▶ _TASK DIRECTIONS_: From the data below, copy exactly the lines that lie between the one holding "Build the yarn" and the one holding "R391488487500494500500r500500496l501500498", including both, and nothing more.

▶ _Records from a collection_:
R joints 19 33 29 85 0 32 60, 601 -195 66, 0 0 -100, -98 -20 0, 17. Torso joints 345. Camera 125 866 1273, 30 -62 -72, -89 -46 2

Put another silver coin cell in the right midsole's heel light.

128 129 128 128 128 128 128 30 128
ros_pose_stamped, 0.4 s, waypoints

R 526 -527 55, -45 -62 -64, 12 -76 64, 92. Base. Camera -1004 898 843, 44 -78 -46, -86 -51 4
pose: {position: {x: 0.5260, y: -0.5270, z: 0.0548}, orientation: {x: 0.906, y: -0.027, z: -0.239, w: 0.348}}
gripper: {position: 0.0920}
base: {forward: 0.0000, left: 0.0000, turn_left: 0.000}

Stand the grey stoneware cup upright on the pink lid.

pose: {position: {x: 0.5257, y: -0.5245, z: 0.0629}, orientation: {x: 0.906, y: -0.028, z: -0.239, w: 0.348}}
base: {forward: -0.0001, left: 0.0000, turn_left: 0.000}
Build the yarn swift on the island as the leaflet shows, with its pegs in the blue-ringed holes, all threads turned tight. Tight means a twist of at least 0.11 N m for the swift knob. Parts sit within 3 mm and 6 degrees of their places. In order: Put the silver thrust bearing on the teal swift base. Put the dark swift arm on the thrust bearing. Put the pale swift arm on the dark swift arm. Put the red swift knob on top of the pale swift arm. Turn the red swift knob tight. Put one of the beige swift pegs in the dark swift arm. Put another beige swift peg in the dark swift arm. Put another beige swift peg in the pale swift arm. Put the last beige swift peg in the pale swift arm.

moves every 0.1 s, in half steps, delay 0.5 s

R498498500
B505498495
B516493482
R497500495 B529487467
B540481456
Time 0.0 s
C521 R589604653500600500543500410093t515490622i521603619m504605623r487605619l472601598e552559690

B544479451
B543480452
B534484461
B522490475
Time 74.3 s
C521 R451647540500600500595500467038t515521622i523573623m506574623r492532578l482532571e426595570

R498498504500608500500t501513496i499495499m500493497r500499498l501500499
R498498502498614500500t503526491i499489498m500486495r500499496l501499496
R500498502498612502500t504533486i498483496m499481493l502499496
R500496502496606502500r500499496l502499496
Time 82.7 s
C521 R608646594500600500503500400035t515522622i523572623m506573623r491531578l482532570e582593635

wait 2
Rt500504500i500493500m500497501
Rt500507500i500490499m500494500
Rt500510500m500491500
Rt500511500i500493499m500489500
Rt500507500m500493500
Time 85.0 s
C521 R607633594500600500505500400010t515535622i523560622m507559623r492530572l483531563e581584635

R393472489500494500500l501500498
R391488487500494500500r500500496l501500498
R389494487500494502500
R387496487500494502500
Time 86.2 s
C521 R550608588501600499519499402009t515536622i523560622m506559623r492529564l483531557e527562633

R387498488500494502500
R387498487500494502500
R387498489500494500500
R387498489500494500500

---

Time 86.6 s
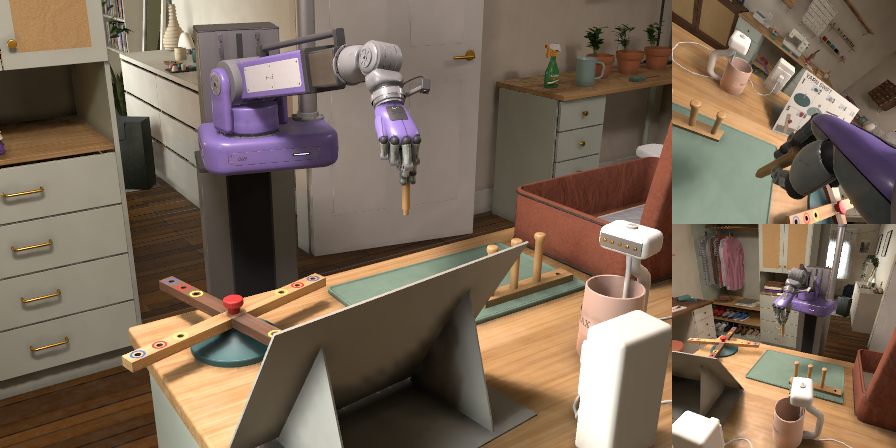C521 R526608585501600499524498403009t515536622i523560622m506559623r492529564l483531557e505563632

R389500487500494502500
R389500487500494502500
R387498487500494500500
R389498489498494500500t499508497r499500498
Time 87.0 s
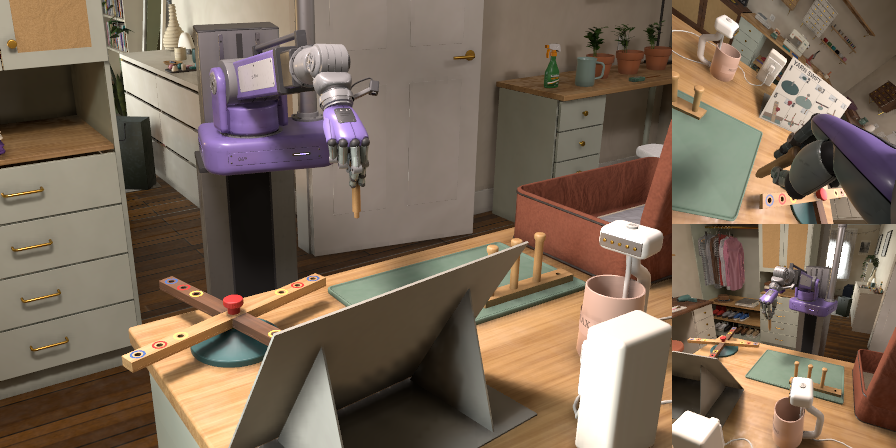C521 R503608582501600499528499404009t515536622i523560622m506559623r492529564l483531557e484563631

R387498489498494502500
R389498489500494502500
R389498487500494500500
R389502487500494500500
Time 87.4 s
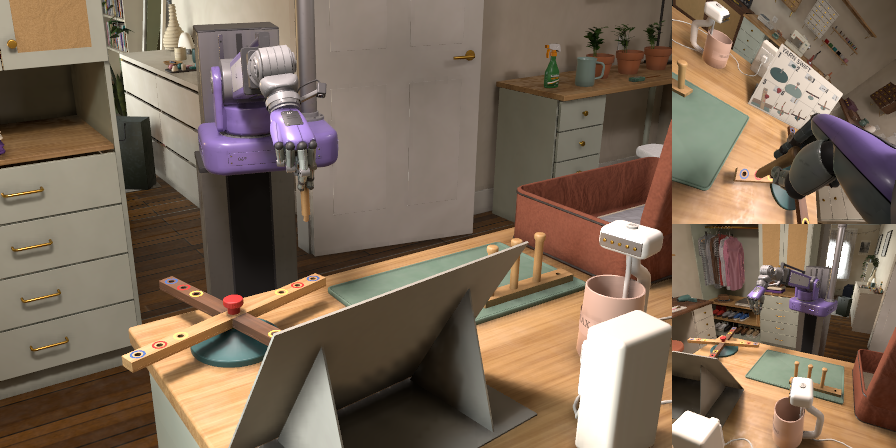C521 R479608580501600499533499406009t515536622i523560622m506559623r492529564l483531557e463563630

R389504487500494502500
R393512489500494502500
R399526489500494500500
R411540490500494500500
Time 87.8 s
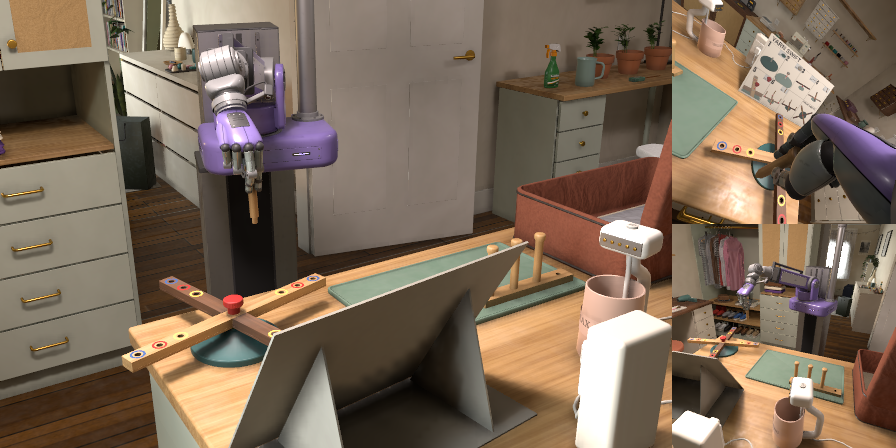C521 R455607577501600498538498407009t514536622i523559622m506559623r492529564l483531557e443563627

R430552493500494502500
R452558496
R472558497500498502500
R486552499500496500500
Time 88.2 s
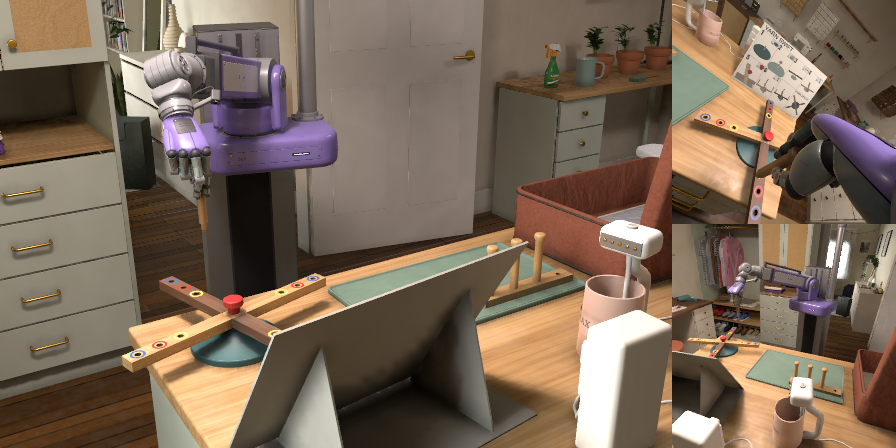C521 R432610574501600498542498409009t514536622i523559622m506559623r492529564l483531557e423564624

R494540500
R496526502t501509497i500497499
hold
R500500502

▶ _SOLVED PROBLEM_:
Build the yarn swift on the island as the leaflet shows, with its pegs in the blue-ringed holes, all threads turned tight. Tight means a twist of at least 0.11 N m for the swift knob. Parts sit within 3 mm and 6 degrees of their places. In order: Put the silver thrust bearing on the teal swift base. Put the dark swift arm on the thrust bearing. Put the pale swift arm on the dark swift arm. Put the red swift knob on top of the pale swift arm. Turn the red swift knob tight. Put one of the beige swift pegs in the dark swift arm. Put another beige swift peg in the dark swift arm. Put another beige swift peg in the pale swift arm. Put the last beige swift peg in the pale swift arm.

moves every 0.1 s, in half steps, delay 0.5 s

R498498500
B505498495
B516493482
R497500495 B529487467
B540481456
Time 0.0 s
C521 R589604653500600500543500410093t515490622i521603619m504605623r487605619l472601598e552559690

B544479451
B543480452
B534484461
B522490475
Time 74.3 s
C521 R451647540500600500595500467038t515521622i523573623m506574623r492532578l482532571e426595570

R498498504500608500500t501513496i499495499m500493497r500499498l501500499
R498498502498614500500t503526491i499489498m500486495r500499496l501499496
R500498502498612502500t504533486i498483496m499481493l502499496
R500496502496606502500r500499496l502499496
Time 82.7 s
C521 R608646594500600500503500400035t515522622i523572623m506573623r491531578l482532570e582593635

wait 2
Rt500504500i500493500m500497501
Rt500507500i500490499m500494500
Rt500510500m500491500
Rt500511500i500493499m500489500
Rt500507500m500493500
Time 85.0 s
C521 R607633594500600500505500400010t515535622i523560622m507559623r492530572l483531563e581584635

R393472489500494500500l501500498
R391488487500494500500r500500496l501500498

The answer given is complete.